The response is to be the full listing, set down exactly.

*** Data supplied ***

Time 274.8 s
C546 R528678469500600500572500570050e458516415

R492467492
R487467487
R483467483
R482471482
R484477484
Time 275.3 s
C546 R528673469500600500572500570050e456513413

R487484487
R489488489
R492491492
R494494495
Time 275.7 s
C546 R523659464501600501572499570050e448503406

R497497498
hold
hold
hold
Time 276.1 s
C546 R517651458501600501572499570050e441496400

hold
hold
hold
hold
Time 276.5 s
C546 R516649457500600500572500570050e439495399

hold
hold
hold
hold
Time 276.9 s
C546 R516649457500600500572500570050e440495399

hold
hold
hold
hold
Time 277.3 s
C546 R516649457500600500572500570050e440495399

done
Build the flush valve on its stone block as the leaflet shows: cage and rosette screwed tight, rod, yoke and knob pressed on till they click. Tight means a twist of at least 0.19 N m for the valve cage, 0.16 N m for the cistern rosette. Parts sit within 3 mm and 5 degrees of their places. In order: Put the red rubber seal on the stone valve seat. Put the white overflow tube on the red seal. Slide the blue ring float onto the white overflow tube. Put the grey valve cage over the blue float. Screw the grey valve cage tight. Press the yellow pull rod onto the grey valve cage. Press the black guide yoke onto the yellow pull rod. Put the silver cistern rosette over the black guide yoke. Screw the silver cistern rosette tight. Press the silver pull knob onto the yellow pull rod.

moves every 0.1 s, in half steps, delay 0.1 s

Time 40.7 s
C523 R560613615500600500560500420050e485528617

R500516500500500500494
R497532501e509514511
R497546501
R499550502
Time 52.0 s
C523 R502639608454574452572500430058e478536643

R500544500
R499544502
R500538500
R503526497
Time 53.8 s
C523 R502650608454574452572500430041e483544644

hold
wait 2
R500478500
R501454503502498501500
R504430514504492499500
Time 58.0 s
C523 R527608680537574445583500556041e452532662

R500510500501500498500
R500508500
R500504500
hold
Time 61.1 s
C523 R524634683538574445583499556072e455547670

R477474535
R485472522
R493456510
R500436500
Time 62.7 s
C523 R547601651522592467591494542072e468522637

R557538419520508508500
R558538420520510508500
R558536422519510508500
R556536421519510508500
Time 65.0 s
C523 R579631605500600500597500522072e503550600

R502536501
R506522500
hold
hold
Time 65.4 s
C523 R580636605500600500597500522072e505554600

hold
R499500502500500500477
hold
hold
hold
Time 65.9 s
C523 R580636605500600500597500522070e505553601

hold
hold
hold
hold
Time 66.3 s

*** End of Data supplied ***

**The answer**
Time 274.8 s
C546 R528678469500600500572500570050e458516415

R492467492
R487467487
R483467483
R482471482
R484477484
Time 275.3 s
C546 R528673469500600500572500570050e456513413

R487484487
R489488489
R492491492
R494494495
Time 275.7 s
C546 R523659464501600501572499570050e448503406

R497497498
hold
hold
hold
Time 276.1 s
C546 R517651458501600501572499570050e441496400

hold
hold
hold
hold
Time 276.5 s
C546 R516649457500600500572500570050e439495399

hold
hold
hold
hold
Time 276.9 s
C546 R516649457500600500572500570050e440495399

hold
hold
hold
hold
Time 277.3 s
C546 R516649457500600500572500570050e440495399

done
Build the flush valve on its stone block as the leaflet shows: cage and rosette screwed tight, rod, yoke and knob pressed on till they click. Tight means a twist of at least 0.19 N m for the valve cage, 0.16 N m for the cistern rosette. Parts sit within 3 mm and 5 degrees of their places. In order: Put the red rubber seal on the stone valve seat. Put the white overflow tube on the red seal. Slide the blue ring float onto the white overflow tube. Put the grey valve cage over the blue float. Screw the grey valve cage tight. Press the yellow pull rod onto the grey valve cage. Press the black guide yoke onto the yellow pull rod. Put the silver cistern rosette over the black guide yoke. Screw the silver cistern rosette tight. Press the silver pull knob onto the yellow pull rod.

moves every 0.1 s, in half steps, delay 0.1 s

Time 40.7 s
C523 R560613615500600500560500420050e485528617

R500516500500500500494
R497532501e509514511
R497546501
R499550502
Time 52.0 s
C523 R502639608454574452572500430058e478536643

R500544500
R499544502
R500538500
R503526497
Time 53.8 s
C523 R502650608454574452572500430041e483544644

hold
wait 2
R500478500
R501454503502498501500
R504430514504492499500
Time 58.0 s
C523 R527608680537574445583500556041e452532662

R500510500501500498500
R500508500
R500504500
hold
Time 61.1 s
C523 R524634683538574445583499556072e455547670

R477474535
R485472522
R493456510
R500436500
Time 62.7 s
C523 R547601651522592467591494542072e468522637

R557538419520508508500
R558538420520510508500
R558536422519510508500
R556536421519510508500
Time 65.0 s
C523 R579631605500600500597500522072e503550600

R502536501
R506522500
hold
hold
Time 65.4 s
C523 R580636605500600500597500522072e505554600

hold
R499500502500500500477
hold
hold
hold
Time 65.9 s
C523 R580636605500600500597500522070e505553601

hold
hold
hold
hold
Time 66.3 s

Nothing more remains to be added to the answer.